Critics of neoevolutionary theory fault it for being teleological and static, fetishizing the state (or, worse, projecting the values of a contemporary nation-state onto the past), masking organizational diversity, and failing to account for the role of individual agency. While acknowledging the limitations of the archaeological record vis-ti-vis behavioral and cognitive aspects of social change, neoevolutionary archaeologists have advanced more dynamic approaches to social evolution (Figure 3). Evolutionary trajectories are not inevitable, and types should not be viewed as unidimensional or unidirectional; rather, in the tradition of Childe and White, social change may be viewed as a dynamic adaptive landscape (sensu Sewall Wright) where complexity is measured in terms of ecological fitness maxima that fluctuate through time (Figure 4).

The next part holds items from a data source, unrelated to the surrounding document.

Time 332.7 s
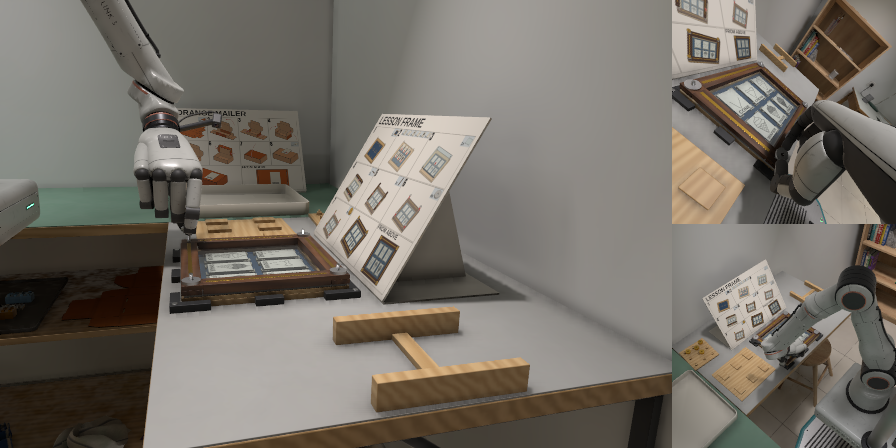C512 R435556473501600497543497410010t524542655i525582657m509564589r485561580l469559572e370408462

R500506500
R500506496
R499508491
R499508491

Classificatory systems describe a limited number of general patterns of institutional organization that were durable enough under given conditions to be materialized archaeologically - the results of macroevolutionary transformations of the sort termed ‘revolutionary’ by earlier researchers. Internally, broad categories subsume substantial microevolutionary variation - they encompass both diachronic fluctuations and inter-regional variability - but they can be useful for developing research hypotheses and for making comparative analyses of social institutions. Comparative ethnographic and ethno-historic studies reveal that while the material record may seem straightforward to archaeologists, human groups have pursued a wide range of organizational strategies. Neoevolutionists recognize the specific differences but they often want to focus on significant and repetitive patterns.
This article considers two macroevolutionary transformations linked to complex societies, looking first at the development of political offices and centralized regional political organizations (chiefdoms), and subsequently at the innovation of centralized and specialized civil government (states). In considering intra-type variation, the dynamics of large-scale multiethnic states (empires) are also considered.